Nada ni nadie sacaba a mi padre de ese ritual: sentado en su silla, concentrado leía el diario de principio a fin para luego, con un cuchillo de dientes serrucho, acometer la tarea de cortarlo en cuadrados perfectos de un cuarto de hoja de tamaño. Como último acto, con un clavo horadaba el montón de hojas en una esquina y los instalaba en el baño para que la familia se limpiara el trasero.

Quizá ahí nació en mis hermanos y en mí la pasión por informarnos, pues cada vez que uno se instalaba a defecar, podía revisar esos retazos de noticias. Al final del sagrado acto se mezclaría la tinta con las heces (el poto también se entintaba), hasta parar todo en un tarro que era su cementerio.

Pero hay que decir que también contrajimos sarna en el invierno. Para combatirla había un marcado procedimiento: en el baño nos esparcíamos Lindano por todo el cuerpo. Luego debíamos esperar una media hora para que el líquido azul hiciera su efecto de matar bichitos. Como no teníamos calefont, mi madre calentaba agua en una tetera, la vaciaba en un lavamanos de plástico, y luego uno debía lavarse por presas. Viendo que el piso quedaba mojado, mi padre extendía hojas de diario para secar. A fin de que fuera más llevadera la espera leíamos los periódicos esparcidos en el suelo, mientras la piel se iba aliviando de tanto picor, haciendo olvidar por unas horas el rasquido incontrolable del que éramos esclavos.

Nuestra casa estaba situada en una población de gente pobre y tal vez todos allí limpiaban sus asentaderas con diario. El papel higiénico era para nuestras familias un lujo imposible de financiar y que sólo conocíamos en tandas comerciales con niños riendo felices en jardines amplios y coloridos. Las casas estaban llenas de cabros chicos, los espacios eran helados, jamás se compraba bebida y se jugaba casi todo el día a la pelota.

Pero mi padre se avergonzaba de su pobreza. Construyó una pira hacia el final del patio y, una vez que el recipiente del baño se rebasaba de papeles cagados, los quemaba. No quería que los vecinos vieran en la calle su tarro de basura con periódicos enmierdados, en la eterna espera del camión recolector.

En esa quemazón lo acompañé muchas veces. Por entonces no comprendía lo que hacía. Simplemente disfrutaba de la danza del fuego ardiendo por las noches, acompañando a mi padre que satisfecho sonreía silbando tangos, contento por haber llegado al término de su ceremonia.
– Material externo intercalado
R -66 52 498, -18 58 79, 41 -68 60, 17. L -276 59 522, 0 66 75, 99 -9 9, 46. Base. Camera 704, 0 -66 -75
Cuando con el tiempo entendí sus motivos, sentí cierta ternura ante su pudorosa actitud. No pude abrazarlo porque él ya llevaba varios años muerto.

Hoy ya no hay letras colgando de un clavo en el baño. El papel higiénico exalta su aburrida blancura. En vez de un periódico, las personas mientras cagan revisan redes sociales en un celular. Mi padre no tendría diarios que leer y por ende carecería de hojas para cortar. Tampoco tendría  sentido su crematorio doméstico al final de la casa. Ese fuego que era muestra de su decoro, hoy es otra postal que sólo sigue ardiendo en mi memoria.